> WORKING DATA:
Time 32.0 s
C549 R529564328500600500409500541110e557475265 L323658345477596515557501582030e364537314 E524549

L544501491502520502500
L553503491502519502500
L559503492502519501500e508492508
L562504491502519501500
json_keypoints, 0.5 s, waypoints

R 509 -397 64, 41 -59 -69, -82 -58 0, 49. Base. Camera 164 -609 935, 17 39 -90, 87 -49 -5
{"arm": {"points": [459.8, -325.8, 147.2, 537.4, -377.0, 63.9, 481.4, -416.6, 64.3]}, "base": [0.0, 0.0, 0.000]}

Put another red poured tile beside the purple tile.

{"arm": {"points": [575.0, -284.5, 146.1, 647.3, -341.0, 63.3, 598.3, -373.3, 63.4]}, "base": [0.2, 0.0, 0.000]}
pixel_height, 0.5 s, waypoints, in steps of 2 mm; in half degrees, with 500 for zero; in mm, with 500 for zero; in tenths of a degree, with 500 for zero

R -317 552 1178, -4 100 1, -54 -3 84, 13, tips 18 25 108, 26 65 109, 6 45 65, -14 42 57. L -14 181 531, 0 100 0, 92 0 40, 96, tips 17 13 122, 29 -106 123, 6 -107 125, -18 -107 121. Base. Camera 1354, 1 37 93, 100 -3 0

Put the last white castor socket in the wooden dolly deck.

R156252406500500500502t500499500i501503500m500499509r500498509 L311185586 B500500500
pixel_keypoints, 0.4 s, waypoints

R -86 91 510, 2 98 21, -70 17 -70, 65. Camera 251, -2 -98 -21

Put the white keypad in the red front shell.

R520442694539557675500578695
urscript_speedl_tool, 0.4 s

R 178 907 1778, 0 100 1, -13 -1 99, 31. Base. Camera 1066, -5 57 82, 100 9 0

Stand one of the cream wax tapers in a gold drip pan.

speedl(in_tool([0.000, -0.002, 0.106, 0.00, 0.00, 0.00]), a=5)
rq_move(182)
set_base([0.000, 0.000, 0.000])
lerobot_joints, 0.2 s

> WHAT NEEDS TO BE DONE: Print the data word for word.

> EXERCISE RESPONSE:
Time 32.0 s
C549 R529564328500600500409500541110e557475265 L323658345477596515557501582030e364537314 E524549

L544501491502520502500
L553503491502519502500
L559503492502519501500e508492508
L562504491502519501500
json_keypoints, 0.5 s, waypoints

R 509 -397 64, 41 -59 -69, -82 -58 0, 49. Base. Camera 164 -609 935, 17 39 -90, 87 -49 -5
{"arm": {"points": [459.8, -325.8, 147.2, 537.4, -377.0, 63.9, 481.4, -416.6, 64.3]}, "base": [0.0, 0.0, 0.000]}

Put another red poured tile beside the purple tile.

{"arm": {"points": [575.0, -284.5, 146.1, 647.3, -341.0, 63.3, 598.3, -373.3, 63.4]}, "base": [0.2, 0.0, 0.000]}
pixel_height, 0.5 s, waypoints, in steps of 2 mm; in half degrees, with 500 for zero; in mm, with 500 for zero; in tenths of a degree, with 500 for zero

R -317 552 1178, -4 100 1, -54 -3 84, 13, tips 18 25 108, 26 65 109, 6 45 65, -14 42 57. L -14 181 531, 0 100 0, 92 0 40, 96, tips 17 13 122, 29 -106 123, 6 -107 125, -18 -107 121. Base. Camera 1354, 1 37 93, 100 -3 0

Put the last white castor socket in the wooden dolly deck.

R156252406500500500502t500499500i501503500m500499509r500498509 L311185586 B500500500
pixel_keypoints, 0.4 s, waypoints

R -86 91 510, 2 98 21, -70 17 -70, 65. Camera 251, -2 -98 -21

Put the white keypad in the red front shell.

R520442694539557675500578695
urscript_speedl_tool, 0.4 s

R 178 907 1778, 0 100 1, -13 -1 99, 31. Base. Camera 1066, -5 57 82, 100 9 0

Stand one of the cream wax tapers in a gold drip pan.

speedl(in_tool([0.000, -0.002, 0.106, 0.00, 0.00, 0.00]), a=5)
rq_move(182)
set_base([0.000, 0.000, 0.000])
lerobot_joints, 0.2 s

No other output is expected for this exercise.